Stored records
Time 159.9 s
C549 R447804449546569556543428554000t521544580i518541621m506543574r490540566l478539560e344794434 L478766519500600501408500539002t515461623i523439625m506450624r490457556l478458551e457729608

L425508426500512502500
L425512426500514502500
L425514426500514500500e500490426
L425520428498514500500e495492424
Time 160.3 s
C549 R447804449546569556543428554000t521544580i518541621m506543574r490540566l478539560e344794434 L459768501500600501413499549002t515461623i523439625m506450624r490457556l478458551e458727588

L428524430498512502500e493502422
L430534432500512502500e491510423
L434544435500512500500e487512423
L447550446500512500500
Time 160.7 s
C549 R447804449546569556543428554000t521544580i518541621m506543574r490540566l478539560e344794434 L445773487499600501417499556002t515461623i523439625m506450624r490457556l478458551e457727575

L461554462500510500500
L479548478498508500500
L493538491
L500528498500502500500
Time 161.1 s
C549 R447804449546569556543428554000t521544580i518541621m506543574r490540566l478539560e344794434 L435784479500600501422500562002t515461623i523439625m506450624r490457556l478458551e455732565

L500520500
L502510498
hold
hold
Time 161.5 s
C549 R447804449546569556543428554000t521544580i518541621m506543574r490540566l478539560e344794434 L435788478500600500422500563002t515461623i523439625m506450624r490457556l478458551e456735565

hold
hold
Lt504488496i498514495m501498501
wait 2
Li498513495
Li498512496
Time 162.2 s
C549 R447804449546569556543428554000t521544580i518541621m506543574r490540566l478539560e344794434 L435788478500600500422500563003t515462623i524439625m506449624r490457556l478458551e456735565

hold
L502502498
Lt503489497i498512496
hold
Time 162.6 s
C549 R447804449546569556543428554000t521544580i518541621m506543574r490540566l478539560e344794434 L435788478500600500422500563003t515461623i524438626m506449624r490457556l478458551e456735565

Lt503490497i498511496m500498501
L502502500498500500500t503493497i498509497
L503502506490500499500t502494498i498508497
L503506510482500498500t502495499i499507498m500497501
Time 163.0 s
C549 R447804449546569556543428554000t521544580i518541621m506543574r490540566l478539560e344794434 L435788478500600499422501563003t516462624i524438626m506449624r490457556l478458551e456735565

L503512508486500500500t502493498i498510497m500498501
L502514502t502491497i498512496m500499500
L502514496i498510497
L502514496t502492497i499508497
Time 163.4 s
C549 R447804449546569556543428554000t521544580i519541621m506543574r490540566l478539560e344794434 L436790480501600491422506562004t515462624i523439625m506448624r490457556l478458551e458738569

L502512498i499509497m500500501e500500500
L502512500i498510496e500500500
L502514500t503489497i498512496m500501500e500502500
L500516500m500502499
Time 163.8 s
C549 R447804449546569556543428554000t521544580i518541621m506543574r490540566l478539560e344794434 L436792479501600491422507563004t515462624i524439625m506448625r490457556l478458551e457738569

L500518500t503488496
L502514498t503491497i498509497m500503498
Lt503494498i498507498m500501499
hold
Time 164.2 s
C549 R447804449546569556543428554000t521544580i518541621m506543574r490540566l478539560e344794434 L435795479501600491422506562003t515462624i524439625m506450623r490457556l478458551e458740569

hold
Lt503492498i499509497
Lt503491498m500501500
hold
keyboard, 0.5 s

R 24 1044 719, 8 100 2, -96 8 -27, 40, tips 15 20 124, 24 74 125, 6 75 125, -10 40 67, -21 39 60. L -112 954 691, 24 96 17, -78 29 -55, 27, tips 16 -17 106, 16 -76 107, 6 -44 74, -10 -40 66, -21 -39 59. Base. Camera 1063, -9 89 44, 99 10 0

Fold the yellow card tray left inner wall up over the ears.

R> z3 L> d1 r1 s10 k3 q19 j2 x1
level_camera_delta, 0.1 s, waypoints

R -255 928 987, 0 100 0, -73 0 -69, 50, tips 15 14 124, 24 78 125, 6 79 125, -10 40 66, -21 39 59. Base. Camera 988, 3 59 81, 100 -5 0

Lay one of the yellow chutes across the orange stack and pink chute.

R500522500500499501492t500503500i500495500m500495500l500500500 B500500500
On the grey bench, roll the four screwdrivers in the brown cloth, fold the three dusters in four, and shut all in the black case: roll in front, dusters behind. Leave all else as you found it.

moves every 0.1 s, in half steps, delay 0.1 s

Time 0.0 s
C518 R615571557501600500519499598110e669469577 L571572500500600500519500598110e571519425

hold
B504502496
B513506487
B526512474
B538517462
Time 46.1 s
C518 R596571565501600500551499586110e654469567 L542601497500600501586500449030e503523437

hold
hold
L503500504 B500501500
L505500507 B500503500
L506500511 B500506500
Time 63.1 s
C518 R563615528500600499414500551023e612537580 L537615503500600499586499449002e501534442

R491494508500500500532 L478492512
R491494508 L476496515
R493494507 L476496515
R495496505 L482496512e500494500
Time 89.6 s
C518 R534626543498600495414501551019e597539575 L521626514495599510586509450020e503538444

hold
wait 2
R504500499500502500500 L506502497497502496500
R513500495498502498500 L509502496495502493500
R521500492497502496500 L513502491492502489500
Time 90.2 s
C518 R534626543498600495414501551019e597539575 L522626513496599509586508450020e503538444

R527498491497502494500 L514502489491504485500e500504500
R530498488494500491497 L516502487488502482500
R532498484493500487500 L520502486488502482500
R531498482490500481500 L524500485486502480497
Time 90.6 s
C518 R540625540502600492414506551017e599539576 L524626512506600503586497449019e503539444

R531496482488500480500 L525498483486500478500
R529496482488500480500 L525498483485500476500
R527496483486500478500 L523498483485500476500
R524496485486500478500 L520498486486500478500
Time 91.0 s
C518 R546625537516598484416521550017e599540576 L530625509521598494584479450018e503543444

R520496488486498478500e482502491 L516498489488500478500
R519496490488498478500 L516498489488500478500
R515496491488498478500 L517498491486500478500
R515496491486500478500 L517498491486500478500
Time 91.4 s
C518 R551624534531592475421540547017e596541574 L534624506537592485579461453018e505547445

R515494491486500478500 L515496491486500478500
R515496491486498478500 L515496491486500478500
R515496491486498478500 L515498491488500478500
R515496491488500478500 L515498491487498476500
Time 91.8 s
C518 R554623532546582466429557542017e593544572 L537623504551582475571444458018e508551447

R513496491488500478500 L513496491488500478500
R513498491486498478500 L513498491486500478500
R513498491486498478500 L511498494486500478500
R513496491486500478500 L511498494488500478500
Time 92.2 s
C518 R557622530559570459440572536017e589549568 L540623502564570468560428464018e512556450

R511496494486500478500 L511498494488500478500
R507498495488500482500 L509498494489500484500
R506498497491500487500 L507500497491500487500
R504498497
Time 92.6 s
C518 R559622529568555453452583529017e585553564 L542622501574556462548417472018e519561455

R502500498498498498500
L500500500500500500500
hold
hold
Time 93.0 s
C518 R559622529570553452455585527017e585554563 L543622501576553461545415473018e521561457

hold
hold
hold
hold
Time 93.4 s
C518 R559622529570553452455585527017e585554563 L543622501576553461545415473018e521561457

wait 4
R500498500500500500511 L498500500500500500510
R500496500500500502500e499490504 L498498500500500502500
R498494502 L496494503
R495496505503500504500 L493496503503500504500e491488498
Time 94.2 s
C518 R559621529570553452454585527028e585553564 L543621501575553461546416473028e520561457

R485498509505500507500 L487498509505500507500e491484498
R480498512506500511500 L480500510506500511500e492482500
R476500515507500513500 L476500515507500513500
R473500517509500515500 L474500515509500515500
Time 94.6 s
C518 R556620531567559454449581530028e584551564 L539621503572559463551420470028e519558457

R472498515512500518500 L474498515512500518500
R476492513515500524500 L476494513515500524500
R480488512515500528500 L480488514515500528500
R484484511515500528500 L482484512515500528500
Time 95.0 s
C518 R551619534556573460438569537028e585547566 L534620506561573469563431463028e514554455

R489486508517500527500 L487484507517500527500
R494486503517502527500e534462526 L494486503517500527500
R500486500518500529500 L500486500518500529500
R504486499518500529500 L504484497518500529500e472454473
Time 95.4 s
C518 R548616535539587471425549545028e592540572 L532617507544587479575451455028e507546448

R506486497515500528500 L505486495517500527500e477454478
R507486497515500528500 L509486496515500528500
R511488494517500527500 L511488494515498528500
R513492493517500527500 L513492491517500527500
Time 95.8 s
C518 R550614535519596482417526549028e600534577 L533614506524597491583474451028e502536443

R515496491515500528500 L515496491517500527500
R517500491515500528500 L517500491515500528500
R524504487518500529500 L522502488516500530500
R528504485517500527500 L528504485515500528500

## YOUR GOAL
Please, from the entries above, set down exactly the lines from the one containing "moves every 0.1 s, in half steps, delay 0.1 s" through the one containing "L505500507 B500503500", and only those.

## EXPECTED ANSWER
moves every 0.1 s, in half steps, delay 0.1 s

Time 0.0 s
C518 R615571557501600500519499598110e669469577 L571572500500600500519500598110e571519425

hold
B504502496
B513506487
B526512474
B538517462
Time 46.1 s
C518 R596571565501600500551499586110e654469567 L542601497500600501586500449030e503523437

hold
hold
L503500504 B500501500
L505500507 B500503500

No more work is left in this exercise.